Tag Archives: jean-luc godard

MAMI 2013: 3x3D, Godard’s Les trois desastres

Sudarshan Ramani

3x3D is an anthology film which as a rule tend to be mixed affairs with wild variations of quality. Even by these dubious standards, 3x3D is a real shocker. The pearl is obviously Jean-Luc Godard’s Les trois désastres. But the ones preceding it range from the irritatingly smug (who else? Peter Greenaway) to Edgar Pera’s marrow chilling dreck. Those attending the festival, hoped that Godard’s film would play first, so that they can attend that and The King of Comedy, with which it had a short overlap. The producers outmoved us on that front, placing Godard at the end. The result isn’t fruitful because the poor quality by the earlier two shorts took away from the grandeur of Godard’s dirge.

What for some is three dimensions is for Godard three disasters. This short film uses digital video of various kinds as well as film clips to create a poetic assemblage bridged by Godard’s voice.

Godard’s voice, a big part of his films – beautiful, soft as a whisper in 2 or 3 Things I Know About Her, and still filled with spirit in Notre Musique – sounds uncomfortably frail in this film. The words come out with more audible strain, and at one point, a webcam close-up of Godard speaking (just his mouth), we feel something strange and sad. The film peruses the history of the 20th Century and that of cinema which as Godard has repeatedly pointed out, is nearly the same thing. We see clips from classic films, Eisenstein’s Ivan the Terrible and also a clip of Eisenstein speaking in English, in addition to this these are clips from Orson Welles’ The Tragedy of Othello and MacBeth. In addition to this there are scenes from contemporary 3D films including Paul WS Anderson’s The Three Musketeers. In-between we see a clip of a dog in the countryside where Godard says, “Voici le conté a dit par le chien…” which may or may not be an anticipation for his 3D feature Adieu a langage.

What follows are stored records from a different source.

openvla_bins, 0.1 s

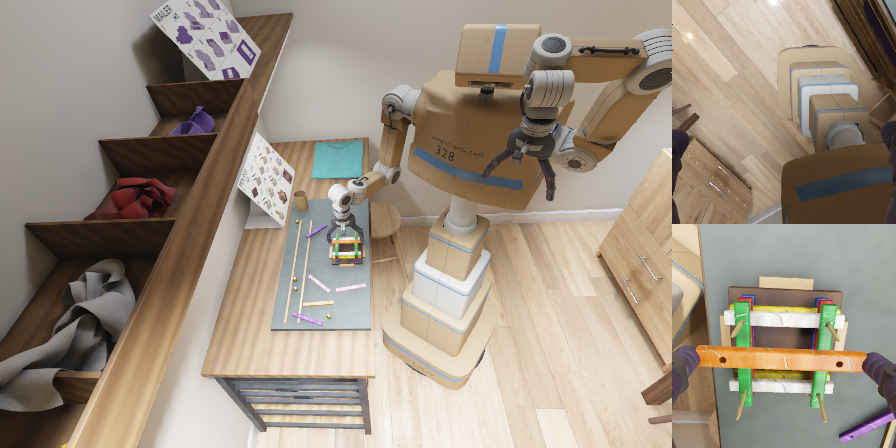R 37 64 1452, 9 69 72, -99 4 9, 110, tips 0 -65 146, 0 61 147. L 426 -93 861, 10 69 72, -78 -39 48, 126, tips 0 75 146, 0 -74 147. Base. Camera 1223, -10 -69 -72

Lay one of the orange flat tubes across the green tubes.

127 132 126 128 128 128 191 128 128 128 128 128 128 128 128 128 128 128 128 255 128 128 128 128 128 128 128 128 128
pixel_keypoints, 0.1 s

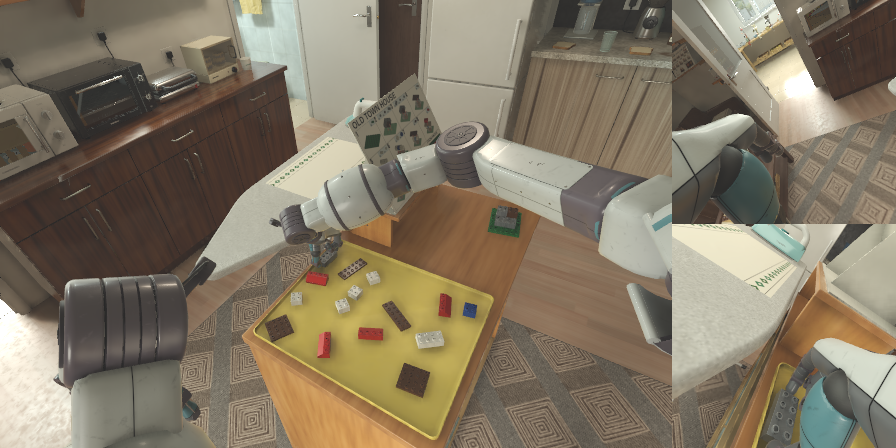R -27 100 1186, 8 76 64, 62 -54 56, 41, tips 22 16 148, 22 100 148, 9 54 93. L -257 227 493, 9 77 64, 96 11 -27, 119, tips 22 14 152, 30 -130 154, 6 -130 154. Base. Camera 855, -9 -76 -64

What makes the film heartbreaking is this haunting phrase, “My life is full of dead people, and deadest of all, is the boy I once was.” The invocations to the film-makers of the past, touchstones like Nicholas Ray(introduced with a clip from the end of They Live by Night and Peggy Lee singing “Johnny Guitar”), Eisenstein, Ford, Lang and Welles is not exactly a lament or nostalgia. It’s almost an acknowledgment of defeat, that the celebration of a kind of cinema he championed no longer has value in the age of “the professor of Titanic”. Godard’s deployment of 3D is more subtle rather than obvious, for him 3D is about the expansion of space, which he discusses in geometric terms, and expresses visually in the swivel of three dices.

Yes, Godard does play dice with the universe.